In some respects, they are right, but I ultimately see this as a bad move.
The way I see it (and I have been a cell phone user for years) is that the phones don't bring anything into your life that you don't explicitly go looking for in the first place. I have never received a call from a sex service or from any other immoral business. The only way these phones can be used for immoral activity is if the owner goes looking for it (for example, by dialing the number of a phone-sex service.)
I would like to believe that the people buying the kosher phones could be trusted to not go looking for immorality without requiring a board of rabbis to tell them what numbers can and can not be dialed.
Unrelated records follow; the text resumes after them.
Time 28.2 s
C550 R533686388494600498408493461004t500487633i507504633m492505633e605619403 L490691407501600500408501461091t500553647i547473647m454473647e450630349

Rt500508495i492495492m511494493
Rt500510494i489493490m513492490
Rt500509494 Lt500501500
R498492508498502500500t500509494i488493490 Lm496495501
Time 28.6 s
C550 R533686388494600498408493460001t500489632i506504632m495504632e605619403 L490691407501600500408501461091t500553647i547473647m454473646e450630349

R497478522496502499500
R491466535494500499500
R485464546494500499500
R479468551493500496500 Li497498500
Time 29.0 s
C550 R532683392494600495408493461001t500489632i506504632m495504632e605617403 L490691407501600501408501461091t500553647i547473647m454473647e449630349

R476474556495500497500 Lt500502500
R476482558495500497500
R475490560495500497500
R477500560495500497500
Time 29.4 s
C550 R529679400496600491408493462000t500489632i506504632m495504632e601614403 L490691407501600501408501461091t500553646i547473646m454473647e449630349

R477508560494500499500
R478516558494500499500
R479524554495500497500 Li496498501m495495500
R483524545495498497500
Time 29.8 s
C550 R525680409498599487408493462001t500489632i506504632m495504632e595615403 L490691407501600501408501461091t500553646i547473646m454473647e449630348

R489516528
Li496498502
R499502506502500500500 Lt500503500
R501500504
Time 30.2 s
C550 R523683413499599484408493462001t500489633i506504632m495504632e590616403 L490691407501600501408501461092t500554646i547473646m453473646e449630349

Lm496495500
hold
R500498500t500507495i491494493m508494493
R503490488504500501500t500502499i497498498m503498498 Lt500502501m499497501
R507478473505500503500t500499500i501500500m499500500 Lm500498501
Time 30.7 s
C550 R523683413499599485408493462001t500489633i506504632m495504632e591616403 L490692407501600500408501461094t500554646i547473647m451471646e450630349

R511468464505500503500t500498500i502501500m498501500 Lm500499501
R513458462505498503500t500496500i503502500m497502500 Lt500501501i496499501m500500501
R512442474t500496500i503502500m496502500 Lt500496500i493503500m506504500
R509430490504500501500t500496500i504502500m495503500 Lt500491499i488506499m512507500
And if a person considers himself unable to avoid this kind of immorality, why would he buy the kosher phone in the first place? To show off to the neighbors? (Actually, maybe there is some truth to that...)
Now, it might make sense of these families are buying the phones for their children. Kids sometimes go looking for immoral content, either out of curiosity or as a form of rebellion against their parents. In my opinion, however, blocking systems like this are a meaningless façade. Sure, a kid with a kosher phone won't be able to dial a sex line. But if he is rebellious, he will simply find a different avenue for his rebellion - like buying pornographic magazines, or getting his own phone that his parents don't know about. Technology may be able to make immorality inconvenient, but it can not do a thing about what's in a person's head.
A better concept
All this being said, I think there is a place for a "kosher phone", but not the device Mirs is selling today.
My kosher phone would be based on a modern cell phone, with all the bells and whistles. It would have a camera, text messaging, video service, etc. It would also come with an array of Jewish features to make use of this technology. For instance:
- An address book pre-loaded with "dial-a-shiur" services, so you can learn Torah from anywhere at any time.
- A similar feature using text messages - a daily mini-drash that can be delivered automatically into the phone (or e-mail box) every morning.
- Torah-study chat-rooms, where Torah is discussed 24 hours a day by whoever wants to connect. (Moderated by rabbis, of course, to prevent the discussions from straying too far off-topic.) This could be text, voice or video.
- A calendar pre-loaded with the Jewish holidays, yahrtzeit-tracking capability, and software to compute the times for prayer, fasts, etc.
Note that none of this involves blocking anything. It trusts the owners to actually practice the morality they preach if they want to keep objectionable content off of the phone. I think that most people can be trusted with this responsibility, and those that can't be trusted have problems that a restricted phone won't cure.
As the Lubavitcher Rebbe said on many occasions, technology is not something that should be avoided or banned. It is something that should be made holy by using it for kosher purposes.
1 comment:
I couldn't agree with you more. We can use technology to go so much further in our Yiddishkeit. Look at all the palms out there with the whole Shas on them. And 60gig Ipods with all of the Rebbe's Sichos!
How about marketing a Kosher cellphone like you described? I'd definitely be interested!